You are viewing a plain text version of this content. The canonical link for it is here.
Posted to commits@arrow.apache.org by ko...@apache.org on 2022/06/22 23:58:32 UTC

[arrow] branch master updated: ARROW-14518: [Ruby] Add support for Arrow::Array.new([BigDecimal]) (#13377)

This is an automated email from the ASF dual-hosted git repository.
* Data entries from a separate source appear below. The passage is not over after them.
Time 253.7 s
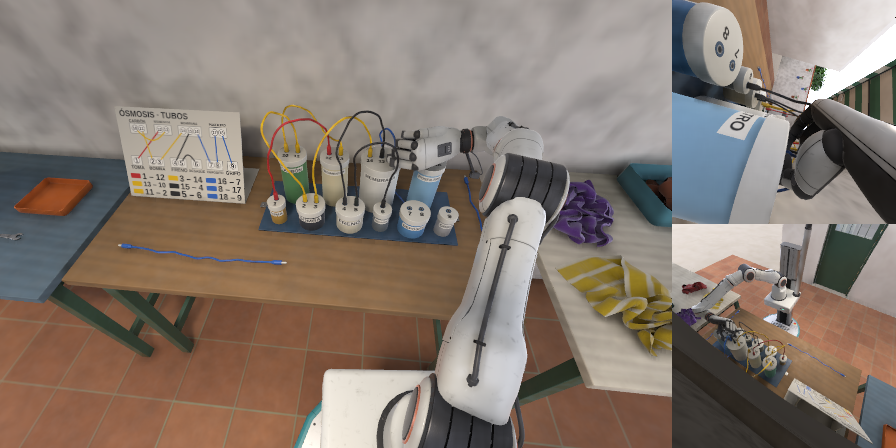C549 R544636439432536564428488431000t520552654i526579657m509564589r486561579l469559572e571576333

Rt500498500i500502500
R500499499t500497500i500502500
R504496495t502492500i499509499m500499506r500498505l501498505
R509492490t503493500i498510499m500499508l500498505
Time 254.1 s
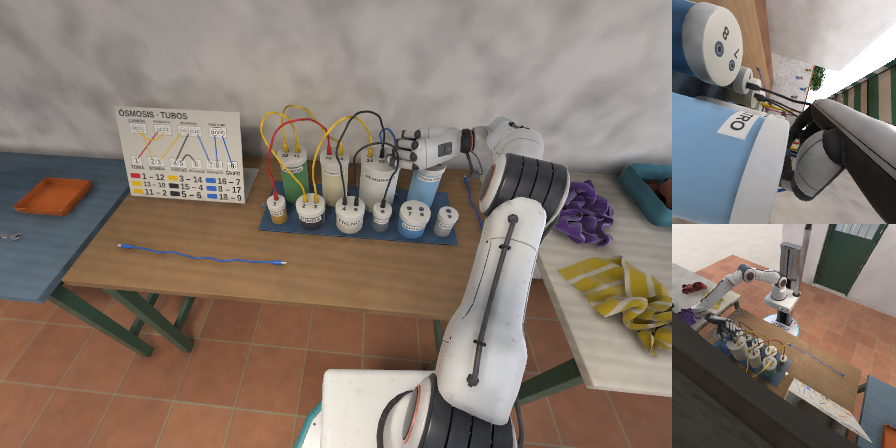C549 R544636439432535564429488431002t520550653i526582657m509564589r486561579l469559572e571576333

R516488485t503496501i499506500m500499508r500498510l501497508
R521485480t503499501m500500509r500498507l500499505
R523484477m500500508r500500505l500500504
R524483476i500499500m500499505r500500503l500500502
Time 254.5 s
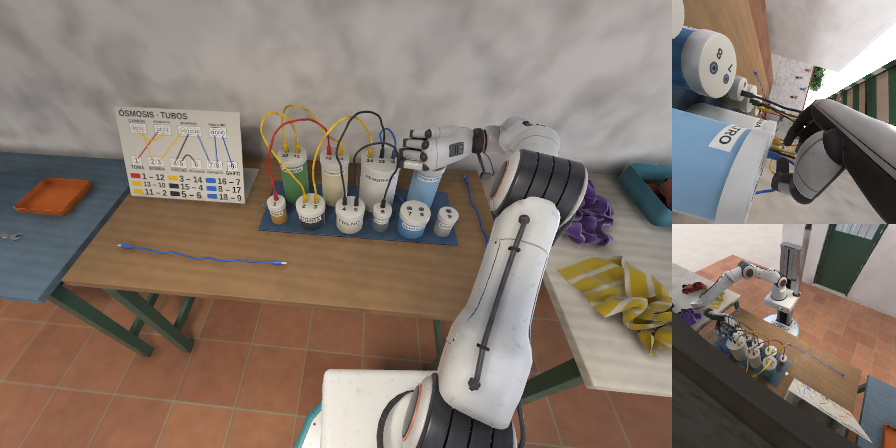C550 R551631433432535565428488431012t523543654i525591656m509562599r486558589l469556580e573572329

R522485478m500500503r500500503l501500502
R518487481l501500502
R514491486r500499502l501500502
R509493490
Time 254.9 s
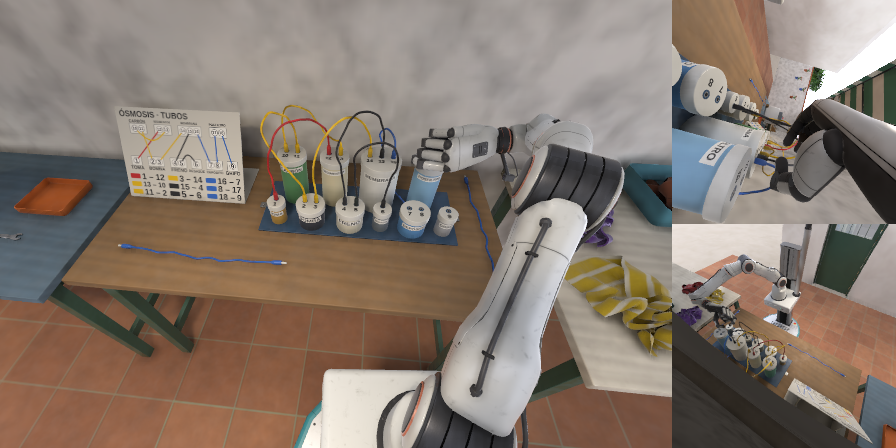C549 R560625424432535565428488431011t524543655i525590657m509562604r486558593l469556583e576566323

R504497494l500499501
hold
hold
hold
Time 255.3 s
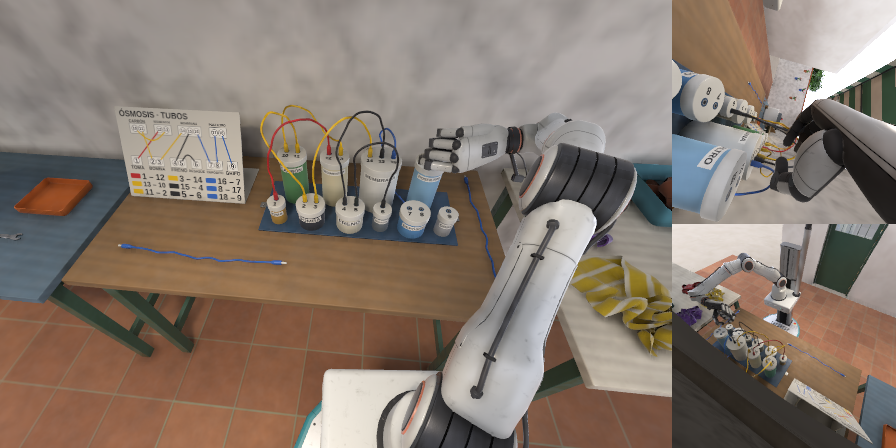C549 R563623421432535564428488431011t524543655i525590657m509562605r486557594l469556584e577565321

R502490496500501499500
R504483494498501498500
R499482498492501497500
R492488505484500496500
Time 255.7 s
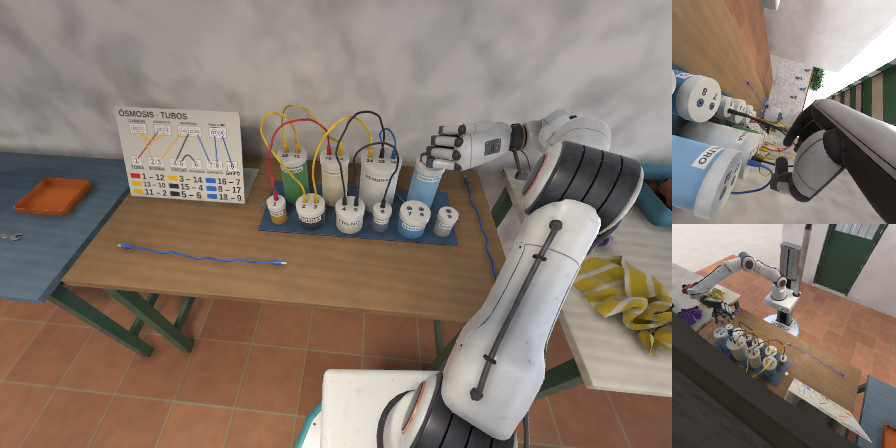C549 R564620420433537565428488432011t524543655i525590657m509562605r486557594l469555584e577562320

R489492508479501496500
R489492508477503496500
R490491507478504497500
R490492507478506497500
kou pushed a commit to branch master
in repository https://gitbox.apache.org/repos/asf/arrow.git


The following commit(s) were added to refs/heads/master by this push:
     new 6fd4d3423e ARROW-14518: [Ruby] Add support for Arrow::Array.new([BigDecimal]) (#13377)
6fd4d3423e is described below

commit 6fd4d3423e3f0d597fac547ee74f4ccba2812c8a
Author: Sutou Kouhei <ko...@clear-code.com>
AuthorDate: Thu Jun 23 08:58:26 2022 +0900

    ARROW-14518: [Ruby] Add support for Arrow::Array.new([BigDecimal]) (#13377)
    
    This requires bigdecimal 3.1.0 or later for BigDecimal#scale.
    
    Arrow::Array.new([BigDecimal]) detects the max precision and scale
    from BigDecimals and creates suitable Arrow::Decimal{128,256}DataType
    automatically.
    
    This also truncates given BigDecimal when the specified
    Arrow::Decimal{128,256}DataType doesn't have enough and scale. This
    still doesn't check precision. If an user specifies data that have too
    much precision, the data are used as-is.
    
    Authored-by: Sutou Kouhei <ko...@clear-code.com>
    Signed-off-by: Sutou Kouhei <ko...@clear-code.com>
---
 ruby/red-arrow/lib/arrow/array-builder.rb          | 46 +++++++++++++---
 .../lib/arrow/decimal128-array-builder.rb          | 22 +++++---
 ruby/red-arrow/lib/arrow/decimal128.rb             | 14 +++++
 .../lib/arrow/decimal256-array-builder.rb          | 22 +++++---
 ruby/red-arrow/lib/arrow/decimal256.rb             | 14 +++++
 ruby/red-arrow/lib/arrow/loader.rb                 |  1 +
 .../arrow/string-array-builder.rb}                 | 27 ++++------
 ruby/red-arrow/red-arrow.gemspec                   |  2 +-
 ruby/red-arrow/test/test-array-builder.rb          | 62 ++++++++++++++++++++++
 .../test/test-decimal128-array-builder.rb          | 14 +++++
 ruby/red-arrow/test/test-decimal128-array.rb       |  4 ++
 ruby/red-arrow/test/test-decimal128.rb             | 28 +++++++++-
 .../test/test-decimal256-array-builder.rb          | 14 +++++
 ruby/red-arrow/test/test-decimal256-array.rb       |  4 ++
 ruby/red-arrow/test/test-decimal256.rb             | 28 +++++++++-
 15 files changed, 262 insertions(+), 40 deletions(-)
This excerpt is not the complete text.